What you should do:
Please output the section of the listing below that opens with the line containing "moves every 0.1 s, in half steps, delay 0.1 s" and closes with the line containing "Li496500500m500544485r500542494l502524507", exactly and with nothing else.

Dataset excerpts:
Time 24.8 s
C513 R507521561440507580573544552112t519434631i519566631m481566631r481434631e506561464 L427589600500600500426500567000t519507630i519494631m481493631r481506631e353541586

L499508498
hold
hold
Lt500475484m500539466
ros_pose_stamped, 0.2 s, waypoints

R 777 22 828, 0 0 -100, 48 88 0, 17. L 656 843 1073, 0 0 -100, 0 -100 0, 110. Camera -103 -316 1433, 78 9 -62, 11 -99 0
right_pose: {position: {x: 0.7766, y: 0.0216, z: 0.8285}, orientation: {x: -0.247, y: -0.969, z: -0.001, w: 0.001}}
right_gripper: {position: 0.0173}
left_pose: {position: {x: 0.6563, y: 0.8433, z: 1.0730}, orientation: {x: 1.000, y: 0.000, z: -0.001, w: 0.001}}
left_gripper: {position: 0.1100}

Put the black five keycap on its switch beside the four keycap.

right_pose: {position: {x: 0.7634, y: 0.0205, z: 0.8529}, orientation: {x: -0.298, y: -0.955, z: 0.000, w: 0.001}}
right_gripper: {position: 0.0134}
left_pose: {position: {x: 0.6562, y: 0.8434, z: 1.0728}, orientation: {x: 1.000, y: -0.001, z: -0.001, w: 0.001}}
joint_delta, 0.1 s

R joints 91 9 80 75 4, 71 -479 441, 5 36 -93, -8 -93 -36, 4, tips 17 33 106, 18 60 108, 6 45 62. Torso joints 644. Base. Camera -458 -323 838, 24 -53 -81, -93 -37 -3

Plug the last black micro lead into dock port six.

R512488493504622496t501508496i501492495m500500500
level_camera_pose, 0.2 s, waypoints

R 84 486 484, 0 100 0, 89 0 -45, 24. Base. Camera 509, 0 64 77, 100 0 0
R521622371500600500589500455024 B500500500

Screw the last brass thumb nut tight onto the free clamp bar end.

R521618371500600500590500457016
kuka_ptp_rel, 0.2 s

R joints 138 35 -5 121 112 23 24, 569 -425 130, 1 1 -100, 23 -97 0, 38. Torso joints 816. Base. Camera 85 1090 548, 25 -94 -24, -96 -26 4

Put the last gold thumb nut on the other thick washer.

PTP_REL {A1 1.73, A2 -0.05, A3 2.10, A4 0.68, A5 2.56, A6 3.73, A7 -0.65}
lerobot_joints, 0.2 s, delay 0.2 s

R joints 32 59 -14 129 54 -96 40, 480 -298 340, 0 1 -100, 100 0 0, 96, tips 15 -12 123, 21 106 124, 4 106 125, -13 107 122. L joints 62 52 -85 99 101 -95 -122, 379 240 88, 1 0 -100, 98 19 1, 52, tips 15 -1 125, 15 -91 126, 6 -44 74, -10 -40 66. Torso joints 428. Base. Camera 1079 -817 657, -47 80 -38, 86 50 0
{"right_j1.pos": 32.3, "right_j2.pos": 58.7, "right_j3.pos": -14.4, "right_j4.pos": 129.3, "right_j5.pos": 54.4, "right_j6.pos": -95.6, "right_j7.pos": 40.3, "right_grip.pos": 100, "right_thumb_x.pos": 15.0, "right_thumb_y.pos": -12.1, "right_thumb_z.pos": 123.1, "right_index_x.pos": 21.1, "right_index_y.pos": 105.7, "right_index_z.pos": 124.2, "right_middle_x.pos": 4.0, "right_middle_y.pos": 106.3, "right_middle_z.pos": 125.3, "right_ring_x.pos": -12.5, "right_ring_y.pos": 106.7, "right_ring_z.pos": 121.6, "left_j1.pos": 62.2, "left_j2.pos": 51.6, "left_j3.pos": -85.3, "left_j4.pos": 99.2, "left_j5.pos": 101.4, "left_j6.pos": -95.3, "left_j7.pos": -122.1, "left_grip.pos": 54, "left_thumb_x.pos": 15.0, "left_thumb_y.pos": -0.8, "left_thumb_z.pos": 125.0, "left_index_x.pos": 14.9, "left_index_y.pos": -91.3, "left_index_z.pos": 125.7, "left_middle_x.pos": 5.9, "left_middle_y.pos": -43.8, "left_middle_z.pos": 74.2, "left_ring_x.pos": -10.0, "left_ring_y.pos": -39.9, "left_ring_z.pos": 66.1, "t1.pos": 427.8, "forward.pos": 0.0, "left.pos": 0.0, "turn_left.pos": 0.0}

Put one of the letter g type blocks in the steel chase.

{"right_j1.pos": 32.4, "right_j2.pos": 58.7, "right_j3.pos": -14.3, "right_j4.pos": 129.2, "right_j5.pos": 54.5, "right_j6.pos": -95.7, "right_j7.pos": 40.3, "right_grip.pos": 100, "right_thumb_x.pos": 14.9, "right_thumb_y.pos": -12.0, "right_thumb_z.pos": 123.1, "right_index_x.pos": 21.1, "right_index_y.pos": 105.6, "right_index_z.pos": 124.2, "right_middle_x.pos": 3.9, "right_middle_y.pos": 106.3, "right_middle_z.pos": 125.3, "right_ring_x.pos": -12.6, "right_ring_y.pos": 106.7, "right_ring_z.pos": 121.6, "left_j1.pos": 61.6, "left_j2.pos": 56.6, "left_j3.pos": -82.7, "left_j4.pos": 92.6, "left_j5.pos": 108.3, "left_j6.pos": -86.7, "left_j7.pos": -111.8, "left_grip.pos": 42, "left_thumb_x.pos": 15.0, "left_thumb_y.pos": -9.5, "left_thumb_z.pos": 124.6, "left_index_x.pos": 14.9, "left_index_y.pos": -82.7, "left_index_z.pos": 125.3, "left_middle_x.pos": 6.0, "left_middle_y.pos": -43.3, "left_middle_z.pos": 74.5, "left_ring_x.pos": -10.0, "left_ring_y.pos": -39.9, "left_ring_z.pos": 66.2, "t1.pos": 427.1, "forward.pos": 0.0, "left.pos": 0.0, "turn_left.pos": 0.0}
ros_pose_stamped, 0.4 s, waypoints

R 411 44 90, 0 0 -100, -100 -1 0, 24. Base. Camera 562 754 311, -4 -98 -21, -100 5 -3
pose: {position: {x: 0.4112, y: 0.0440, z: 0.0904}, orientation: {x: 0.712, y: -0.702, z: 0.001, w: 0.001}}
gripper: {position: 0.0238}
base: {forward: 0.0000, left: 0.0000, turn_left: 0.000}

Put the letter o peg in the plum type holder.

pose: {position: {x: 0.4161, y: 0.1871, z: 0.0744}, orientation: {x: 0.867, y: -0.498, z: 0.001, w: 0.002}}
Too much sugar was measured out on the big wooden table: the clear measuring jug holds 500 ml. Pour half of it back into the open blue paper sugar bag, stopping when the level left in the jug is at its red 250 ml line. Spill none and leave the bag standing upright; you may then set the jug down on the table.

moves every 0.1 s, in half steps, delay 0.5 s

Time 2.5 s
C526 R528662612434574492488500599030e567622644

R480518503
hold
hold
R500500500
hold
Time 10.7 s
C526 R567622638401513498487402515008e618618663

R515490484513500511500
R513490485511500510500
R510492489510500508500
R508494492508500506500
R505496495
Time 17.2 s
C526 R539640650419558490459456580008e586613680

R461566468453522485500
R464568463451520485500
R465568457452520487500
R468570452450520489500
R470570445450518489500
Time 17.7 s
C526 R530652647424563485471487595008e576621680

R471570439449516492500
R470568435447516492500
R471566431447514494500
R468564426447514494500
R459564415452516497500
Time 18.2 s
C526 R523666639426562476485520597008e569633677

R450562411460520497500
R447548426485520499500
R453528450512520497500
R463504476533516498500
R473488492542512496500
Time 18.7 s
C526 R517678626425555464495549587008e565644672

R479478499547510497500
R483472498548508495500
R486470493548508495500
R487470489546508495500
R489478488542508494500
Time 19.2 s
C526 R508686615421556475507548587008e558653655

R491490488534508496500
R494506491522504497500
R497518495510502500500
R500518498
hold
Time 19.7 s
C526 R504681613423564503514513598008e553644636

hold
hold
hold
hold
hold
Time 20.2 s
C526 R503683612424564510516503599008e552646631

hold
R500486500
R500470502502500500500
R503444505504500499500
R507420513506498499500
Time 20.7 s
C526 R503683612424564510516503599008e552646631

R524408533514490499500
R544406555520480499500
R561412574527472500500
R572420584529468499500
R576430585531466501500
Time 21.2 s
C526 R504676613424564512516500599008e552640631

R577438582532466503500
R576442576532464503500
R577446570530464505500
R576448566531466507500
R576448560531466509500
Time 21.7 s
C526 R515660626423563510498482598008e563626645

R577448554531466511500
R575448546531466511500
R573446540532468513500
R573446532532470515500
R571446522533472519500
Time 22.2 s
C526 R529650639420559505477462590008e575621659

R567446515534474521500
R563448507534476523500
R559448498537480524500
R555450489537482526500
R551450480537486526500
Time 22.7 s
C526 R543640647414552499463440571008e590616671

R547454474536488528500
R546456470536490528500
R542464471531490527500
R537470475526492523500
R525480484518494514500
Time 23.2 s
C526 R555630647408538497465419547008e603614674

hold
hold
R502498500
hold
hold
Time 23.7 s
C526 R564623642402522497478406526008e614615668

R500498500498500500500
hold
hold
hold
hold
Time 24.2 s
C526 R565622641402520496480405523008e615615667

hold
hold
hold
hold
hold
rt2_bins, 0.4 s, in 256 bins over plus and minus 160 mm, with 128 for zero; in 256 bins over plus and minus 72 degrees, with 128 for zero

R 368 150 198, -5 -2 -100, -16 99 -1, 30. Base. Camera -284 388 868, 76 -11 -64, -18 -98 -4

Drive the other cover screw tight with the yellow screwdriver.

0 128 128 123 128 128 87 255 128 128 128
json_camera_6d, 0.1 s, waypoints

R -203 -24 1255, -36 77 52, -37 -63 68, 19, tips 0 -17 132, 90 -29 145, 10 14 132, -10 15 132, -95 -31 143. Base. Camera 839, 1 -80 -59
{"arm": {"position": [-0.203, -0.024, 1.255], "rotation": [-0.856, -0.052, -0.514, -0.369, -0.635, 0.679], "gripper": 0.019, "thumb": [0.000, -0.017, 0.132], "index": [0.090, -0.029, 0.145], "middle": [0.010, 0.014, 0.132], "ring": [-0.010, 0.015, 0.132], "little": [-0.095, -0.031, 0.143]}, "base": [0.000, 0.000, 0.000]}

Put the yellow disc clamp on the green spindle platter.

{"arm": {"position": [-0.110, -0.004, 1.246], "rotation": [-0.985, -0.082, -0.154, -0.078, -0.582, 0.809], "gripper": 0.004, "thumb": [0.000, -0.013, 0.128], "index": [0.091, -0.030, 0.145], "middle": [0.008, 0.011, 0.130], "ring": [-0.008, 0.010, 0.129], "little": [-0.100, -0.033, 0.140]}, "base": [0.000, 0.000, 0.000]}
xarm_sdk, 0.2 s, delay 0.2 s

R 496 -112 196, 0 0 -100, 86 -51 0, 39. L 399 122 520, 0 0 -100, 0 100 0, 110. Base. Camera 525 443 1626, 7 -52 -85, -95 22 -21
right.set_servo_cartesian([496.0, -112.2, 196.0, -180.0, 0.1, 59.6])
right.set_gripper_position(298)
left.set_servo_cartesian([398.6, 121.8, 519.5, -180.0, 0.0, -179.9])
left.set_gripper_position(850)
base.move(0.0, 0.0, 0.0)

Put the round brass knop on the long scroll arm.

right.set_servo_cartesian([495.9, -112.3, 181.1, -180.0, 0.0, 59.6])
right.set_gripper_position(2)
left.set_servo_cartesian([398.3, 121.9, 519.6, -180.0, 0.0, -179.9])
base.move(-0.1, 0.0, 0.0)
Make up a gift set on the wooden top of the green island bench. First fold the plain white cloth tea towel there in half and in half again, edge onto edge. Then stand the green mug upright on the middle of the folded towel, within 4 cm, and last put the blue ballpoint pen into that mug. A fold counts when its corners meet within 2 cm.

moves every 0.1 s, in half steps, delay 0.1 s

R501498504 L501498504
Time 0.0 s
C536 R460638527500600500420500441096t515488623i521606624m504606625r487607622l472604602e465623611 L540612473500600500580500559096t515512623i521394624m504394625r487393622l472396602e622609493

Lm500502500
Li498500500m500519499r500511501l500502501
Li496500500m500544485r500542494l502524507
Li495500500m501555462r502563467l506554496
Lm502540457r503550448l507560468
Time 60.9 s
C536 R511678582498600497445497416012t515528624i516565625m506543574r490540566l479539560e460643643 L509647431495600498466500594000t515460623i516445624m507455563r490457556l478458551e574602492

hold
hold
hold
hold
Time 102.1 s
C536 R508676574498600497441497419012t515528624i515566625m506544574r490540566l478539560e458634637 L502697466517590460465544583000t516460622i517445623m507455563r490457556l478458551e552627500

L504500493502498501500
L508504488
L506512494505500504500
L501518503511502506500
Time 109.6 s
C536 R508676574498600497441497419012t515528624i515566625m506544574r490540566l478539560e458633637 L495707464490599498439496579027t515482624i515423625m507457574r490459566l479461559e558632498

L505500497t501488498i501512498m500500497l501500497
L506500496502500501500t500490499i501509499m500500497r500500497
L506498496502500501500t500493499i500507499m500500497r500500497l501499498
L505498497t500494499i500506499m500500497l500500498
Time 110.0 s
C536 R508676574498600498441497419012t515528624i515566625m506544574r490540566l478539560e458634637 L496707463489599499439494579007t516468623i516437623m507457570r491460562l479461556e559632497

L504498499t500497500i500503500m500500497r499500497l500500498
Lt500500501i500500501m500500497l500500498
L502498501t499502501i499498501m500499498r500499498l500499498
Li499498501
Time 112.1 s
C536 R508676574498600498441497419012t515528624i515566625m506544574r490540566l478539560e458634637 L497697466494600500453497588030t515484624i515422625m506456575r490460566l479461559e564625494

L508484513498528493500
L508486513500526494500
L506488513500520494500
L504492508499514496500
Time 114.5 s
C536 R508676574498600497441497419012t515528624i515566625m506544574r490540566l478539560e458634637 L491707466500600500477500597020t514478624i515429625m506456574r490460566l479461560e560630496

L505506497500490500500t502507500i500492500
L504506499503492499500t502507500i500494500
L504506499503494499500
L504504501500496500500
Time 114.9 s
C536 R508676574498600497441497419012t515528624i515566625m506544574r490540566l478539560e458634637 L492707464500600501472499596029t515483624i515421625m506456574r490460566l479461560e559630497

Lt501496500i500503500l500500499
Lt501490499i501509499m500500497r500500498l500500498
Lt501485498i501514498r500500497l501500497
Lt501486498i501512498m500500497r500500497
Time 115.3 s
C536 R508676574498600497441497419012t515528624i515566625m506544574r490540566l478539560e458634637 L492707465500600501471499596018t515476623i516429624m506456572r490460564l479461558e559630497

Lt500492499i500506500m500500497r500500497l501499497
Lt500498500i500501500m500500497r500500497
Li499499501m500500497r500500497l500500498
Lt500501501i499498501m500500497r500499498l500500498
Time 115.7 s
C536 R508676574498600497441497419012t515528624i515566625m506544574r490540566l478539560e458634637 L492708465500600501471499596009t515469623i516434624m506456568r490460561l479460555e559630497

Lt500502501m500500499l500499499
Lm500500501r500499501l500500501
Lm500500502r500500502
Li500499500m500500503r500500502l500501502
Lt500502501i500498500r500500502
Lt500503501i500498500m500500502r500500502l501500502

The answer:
moves every 0.1 s, in half steps, delay 0.1 s

R501498504 L501498504
Time 0.0 s
C536 R460638527500600500420500441096t515488623i521606624m504606625r487607622l472604602e465623611 L540612473500600500580500559096t515512623i521394624m504394625r487393622l472396602e622609493

Lm500502500
Li498500500m500519499r500511501l500502501
Li496500500m500544485r500542494l502524507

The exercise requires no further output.